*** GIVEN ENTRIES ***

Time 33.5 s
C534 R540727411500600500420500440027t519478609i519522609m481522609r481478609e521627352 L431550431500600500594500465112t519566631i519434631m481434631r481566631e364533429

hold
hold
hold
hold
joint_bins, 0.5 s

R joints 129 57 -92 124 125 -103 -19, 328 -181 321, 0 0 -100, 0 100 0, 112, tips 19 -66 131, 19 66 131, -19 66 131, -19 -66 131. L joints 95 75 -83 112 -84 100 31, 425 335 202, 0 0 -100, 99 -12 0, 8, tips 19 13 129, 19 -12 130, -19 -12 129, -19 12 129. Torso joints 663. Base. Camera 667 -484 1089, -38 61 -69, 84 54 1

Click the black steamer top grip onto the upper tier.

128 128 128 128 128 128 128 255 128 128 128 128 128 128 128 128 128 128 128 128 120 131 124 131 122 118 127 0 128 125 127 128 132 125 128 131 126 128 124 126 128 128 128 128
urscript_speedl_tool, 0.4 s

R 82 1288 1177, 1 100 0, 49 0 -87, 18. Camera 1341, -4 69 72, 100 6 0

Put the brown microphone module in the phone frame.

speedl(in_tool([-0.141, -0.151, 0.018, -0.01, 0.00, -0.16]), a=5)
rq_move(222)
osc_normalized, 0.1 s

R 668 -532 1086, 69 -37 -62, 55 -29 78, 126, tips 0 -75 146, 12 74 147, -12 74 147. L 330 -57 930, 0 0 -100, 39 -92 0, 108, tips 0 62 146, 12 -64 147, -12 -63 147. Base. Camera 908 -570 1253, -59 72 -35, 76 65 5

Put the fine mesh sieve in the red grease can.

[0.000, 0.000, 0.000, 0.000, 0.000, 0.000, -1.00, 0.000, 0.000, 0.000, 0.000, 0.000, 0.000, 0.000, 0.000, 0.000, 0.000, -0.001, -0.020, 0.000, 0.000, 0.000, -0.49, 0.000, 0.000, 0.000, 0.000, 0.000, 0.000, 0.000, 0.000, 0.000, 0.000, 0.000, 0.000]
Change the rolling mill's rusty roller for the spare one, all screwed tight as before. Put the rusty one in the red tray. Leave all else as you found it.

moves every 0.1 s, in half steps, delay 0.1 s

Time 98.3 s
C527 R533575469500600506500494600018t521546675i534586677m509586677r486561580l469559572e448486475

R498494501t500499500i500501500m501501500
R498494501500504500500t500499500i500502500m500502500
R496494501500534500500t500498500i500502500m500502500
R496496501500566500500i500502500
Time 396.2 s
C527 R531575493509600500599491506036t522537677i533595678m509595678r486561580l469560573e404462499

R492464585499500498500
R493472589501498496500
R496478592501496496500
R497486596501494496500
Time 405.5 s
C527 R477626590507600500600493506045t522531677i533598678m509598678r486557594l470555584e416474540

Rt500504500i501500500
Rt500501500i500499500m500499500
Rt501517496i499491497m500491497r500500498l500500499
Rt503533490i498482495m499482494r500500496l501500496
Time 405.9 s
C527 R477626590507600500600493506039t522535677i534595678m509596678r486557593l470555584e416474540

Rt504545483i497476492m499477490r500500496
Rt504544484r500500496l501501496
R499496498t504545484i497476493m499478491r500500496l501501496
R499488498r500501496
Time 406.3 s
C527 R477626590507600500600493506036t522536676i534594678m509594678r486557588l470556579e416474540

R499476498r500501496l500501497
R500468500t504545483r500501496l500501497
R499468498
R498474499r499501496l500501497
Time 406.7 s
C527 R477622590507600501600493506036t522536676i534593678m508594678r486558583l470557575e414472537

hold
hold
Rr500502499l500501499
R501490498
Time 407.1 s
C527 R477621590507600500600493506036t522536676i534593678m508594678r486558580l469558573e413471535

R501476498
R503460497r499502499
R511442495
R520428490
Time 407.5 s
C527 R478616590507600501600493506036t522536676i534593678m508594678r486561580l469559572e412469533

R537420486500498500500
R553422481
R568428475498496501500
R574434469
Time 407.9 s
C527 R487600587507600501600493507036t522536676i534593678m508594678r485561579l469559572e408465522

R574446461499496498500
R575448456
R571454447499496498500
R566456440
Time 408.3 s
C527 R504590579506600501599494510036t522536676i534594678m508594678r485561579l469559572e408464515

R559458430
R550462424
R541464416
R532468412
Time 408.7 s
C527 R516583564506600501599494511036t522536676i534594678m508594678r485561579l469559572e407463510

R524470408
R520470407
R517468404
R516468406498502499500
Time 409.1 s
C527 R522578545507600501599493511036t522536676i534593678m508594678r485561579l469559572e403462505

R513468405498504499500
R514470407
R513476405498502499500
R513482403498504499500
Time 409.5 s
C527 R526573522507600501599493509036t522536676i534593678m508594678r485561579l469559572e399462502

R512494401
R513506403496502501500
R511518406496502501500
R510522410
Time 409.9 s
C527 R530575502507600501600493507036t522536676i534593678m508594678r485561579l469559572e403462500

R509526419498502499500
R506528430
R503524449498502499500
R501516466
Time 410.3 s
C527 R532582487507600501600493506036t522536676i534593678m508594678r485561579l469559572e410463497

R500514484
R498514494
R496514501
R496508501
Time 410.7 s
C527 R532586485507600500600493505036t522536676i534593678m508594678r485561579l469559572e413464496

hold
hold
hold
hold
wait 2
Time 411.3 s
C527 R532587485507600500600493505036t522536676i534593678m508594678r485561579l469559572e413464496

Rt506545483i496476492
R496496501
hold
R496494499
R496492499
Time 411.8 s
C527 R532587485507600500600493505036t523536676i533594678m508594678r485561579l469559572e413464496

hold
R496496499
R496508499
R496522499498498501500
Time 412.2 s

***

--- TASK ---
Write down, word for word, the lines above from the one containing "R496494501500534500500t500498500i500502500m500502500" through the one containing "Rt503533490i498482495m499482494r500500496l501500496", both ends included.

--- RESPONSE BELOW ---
R496494501500534500500t500498500i500502500m500502500
R496496501500566500500i500502500
Time 396.2 s
C527 R531575493509600500599491506036t522537677i533595678m509595678r486561580l469560573e404462499

R492464585499500498500
R493472589501498496500
R496478592501496496500
R497486596501494496500
Time 405.5 s
C527 R477626590507600500600493506045t522531677i533598678m509598678r486557594l470555584e416474540

Rt500504500i501500500
Rt500501500i500499500m500499500
Rt501517496i499491497m500491497r500500498l500500499
Rt503533490i498482495m499482494r500500496l501500496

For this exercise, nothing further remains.